Tuesday, November 17, 2009

The Better You Sleep, the Better You Work

Practice alone isn't quite enough to make you perfect. You need to get enough sleep, too.

A study by Harvard Medical School researchers that appears in the July 3 issue of the journal Neuron says your ability to learn motor skills is maximized when you get a full night's sleep.

The study involved teaching groups of people to type a sequence of keys on a computer keyboard as quickly and accurately as they could. One group was trained in the morning and then re-tested 12 hours later. They were able to improve their typing ability by about 2 percent in the re-test.

Another group was trained in the evening and then re-tested 12 hours later, after they'd had a full night's sleep.
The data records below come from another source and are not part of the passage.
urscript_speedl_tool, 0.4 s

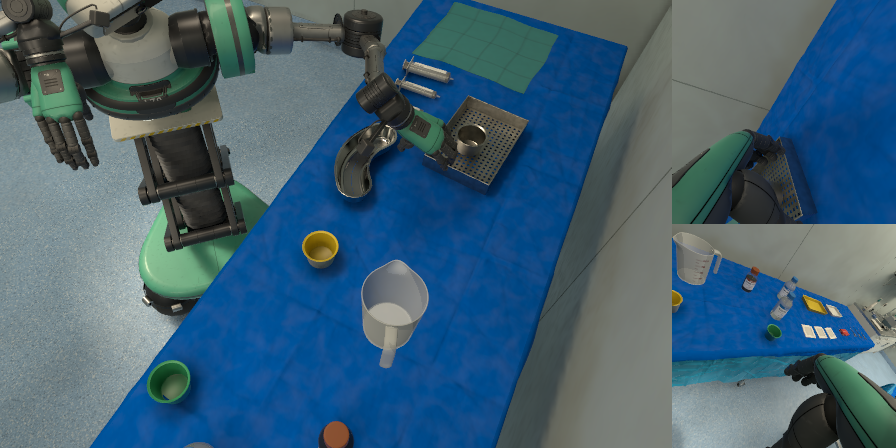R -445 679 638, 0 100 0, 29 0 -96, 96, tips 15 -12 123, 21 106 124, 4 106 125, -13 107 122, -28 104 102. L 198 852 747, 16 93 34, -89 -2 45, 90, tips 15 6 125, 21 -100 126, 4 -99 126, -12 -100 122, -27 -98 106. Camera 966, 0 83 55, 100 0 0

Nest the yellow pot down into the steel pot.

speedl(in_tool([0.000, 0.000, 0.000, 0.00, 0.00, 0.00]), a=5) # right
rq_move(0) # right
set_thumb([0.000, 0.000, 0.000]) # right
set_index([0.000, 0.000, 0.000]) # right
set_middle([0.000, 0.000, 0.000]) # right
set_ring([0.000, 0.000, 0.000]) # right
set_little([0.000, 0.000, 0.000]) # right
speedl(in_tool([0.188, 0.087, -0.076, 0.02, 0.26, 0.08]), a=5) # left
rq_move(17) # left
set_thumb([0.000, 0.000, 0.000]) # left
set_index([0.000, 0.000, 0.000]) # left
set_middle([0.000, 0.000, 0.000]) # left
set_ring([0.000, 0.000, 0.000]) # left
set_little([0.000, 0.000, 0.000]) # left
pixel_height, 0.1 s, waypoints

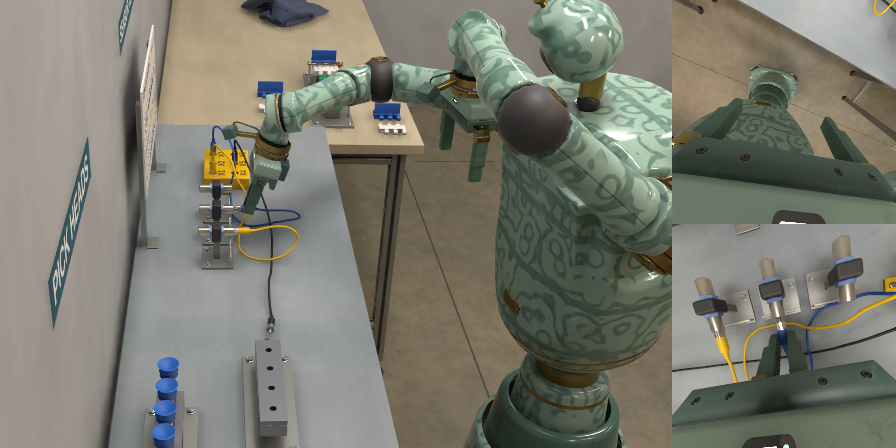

They had an average 20 percent improvement in their performance when they were re-tested.
The study also found that the amount of performance improvement was linked to the amount of Stage 2 sleep, called non-rapid eye movement (NREM), experienced by the participants, particularly late in the night.

"This is the part of a good night's sleep that many people will cut short by getting up early in the morning," says the study's senior author, Matter Walker, a clinical fellow in psychiatry at Harvard Medical School.

"In order for an individual to learn new things, they may require a good night's sleep before the maximum benefit of the time they spend practicing is realized," Walker adds in the Harvard press release.